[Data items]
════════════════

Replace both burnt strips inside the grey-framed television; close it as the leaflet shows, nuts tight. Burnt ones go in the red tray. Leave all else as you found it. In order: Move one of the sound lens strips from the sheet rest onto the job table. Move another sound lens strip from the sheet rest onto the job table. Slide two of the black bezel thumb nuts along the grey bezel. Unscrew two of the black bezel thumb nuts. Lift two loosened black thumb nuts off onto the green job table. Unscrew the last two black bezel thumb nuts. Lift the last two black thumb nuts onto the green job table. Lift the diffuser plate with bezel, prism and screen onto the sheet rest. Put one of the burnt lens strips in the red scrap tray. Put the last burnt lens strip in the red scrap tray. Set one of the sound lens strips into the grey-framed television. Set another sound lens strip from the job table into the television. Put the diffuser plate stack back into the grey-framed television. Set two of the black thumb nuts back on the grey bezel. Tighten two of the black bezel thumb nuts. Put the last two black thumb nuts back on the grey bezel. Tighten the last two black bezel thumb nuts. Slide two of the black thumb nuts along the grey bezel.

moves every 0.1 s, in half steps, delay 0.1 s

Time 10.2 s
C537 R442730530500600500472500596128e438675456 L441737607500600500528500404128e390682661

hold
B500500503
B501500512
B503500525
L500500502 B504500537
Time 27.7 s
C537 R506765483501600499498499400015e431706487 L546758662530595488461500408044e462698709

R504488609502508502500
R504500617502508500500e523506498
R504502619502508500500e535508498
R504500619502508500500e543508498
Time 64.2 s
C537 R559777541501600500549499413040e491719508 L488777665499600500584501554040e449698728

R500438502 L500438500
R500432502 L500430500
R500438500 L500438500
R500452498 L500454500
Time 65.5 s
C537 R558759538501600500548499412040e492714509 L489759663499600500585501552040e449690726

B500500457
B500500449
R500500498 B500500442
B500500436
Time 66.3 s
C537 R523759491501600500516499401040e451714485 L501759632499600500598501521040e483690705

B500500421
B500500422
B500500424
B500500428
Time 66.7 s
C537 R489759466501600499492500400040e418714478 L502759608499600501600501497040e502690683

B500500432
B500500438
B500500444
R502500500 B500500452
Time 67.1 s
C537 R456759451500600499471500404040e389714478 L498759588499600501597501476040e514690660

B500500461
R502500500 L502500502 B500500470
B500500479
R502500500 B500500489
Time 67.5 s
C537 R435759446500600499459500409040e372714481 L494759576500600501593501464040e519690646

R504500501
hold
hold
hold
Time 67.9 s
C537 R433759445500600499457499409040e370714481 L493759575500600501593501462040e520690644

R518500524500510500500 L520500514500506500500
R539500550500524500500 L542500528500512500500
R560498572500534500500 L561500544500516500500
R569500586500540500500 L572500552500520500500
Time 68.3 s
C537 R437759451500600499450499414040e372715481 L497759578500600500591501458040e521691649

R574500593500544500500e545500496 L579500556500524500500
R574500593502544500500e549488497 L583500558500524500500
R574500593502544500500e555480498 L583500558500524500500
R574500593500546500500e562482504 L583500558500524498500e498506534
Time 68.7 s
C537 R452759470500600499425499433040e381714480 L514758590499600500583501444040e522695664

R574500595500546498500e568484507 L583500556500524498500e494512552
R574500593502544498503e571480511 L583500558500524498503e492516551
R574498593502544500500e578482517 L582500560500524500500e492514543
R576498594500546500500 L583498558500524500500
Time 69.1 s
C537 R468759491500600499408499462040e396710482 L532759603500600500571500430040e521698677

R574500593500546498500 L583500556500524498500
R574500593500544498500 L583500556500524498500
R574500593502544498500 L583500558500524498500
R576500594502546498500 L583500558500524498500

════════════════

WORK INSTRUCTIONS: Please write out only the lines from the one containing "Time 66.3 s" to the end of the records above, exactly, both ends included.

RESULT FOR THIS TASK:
Time 66.3 s
C537 R523759491501600500516499401040e451714485 L501759632499600500598501521040e483690705

B500500421
B500500422
B500500424
B500500428
Time 66.7 s
C537 R489759466501600499492500400040e418714478 L502759608499600501600501497040e502690683

B500500432
B500500438
B500500444
R502500500 B500500452
Time 67.1 s
C537 R456759451500600499471500404040e389714478 L498759588499600501597501476040e514690660

B500500461
R502500500 L502500502 B500500470
B500500479
R502500500 B500500489
Time 67.5 s
C537 R435759446500600499459500409040e372714481 L494759576500600501593501464040e519690646

R504500501
hold
hold
hold
Time 67.9 s
C537 R433759445500600499457499409040e370714481 L493759575500600501593501462040e520690644

R518500524500510500500 L520500514500506500500
R539500550500524500500 L542500528500512500500
R560498572500534500500 L561500544500516500500
R569500586500540500500 L572500552500520500500
Time 68.3 s
C537 R437759451500600499450499414040e372715481 L497759578500600500591501458040e521691649

R574500593500544500500e545500496 L579500556500524500500
R574500593502544500500e549488497 L583500558500524500500
R574500593502544500500e555480498 L583500558500524500500
R574500593500546500500e562482504 L583500558500524498500e498506534
Time 68.7 s
C537 R452759470500600499425499433040e381714480 L514758590499600500583501444040e522695664

R574500595500546498500e568484507 L583500556500524498500e494512552
R574500593502544498503e571480511 L583500558500524498503e492516551
R574498593502544500500e578482517 L582500560500524500500e492514543
R576498594500546500500 L583498558500524500500
Time 69.1 s
C537 R468759491500600499408499462040e396710482 L532759603500600500571500430040e521698677

R574500593500546498500 L583500556500524498500
R574500593500544498500 L583500556500524498500
R574500593502544498500 L583500558500524498500
R576500594502546498500 L583500558500524498500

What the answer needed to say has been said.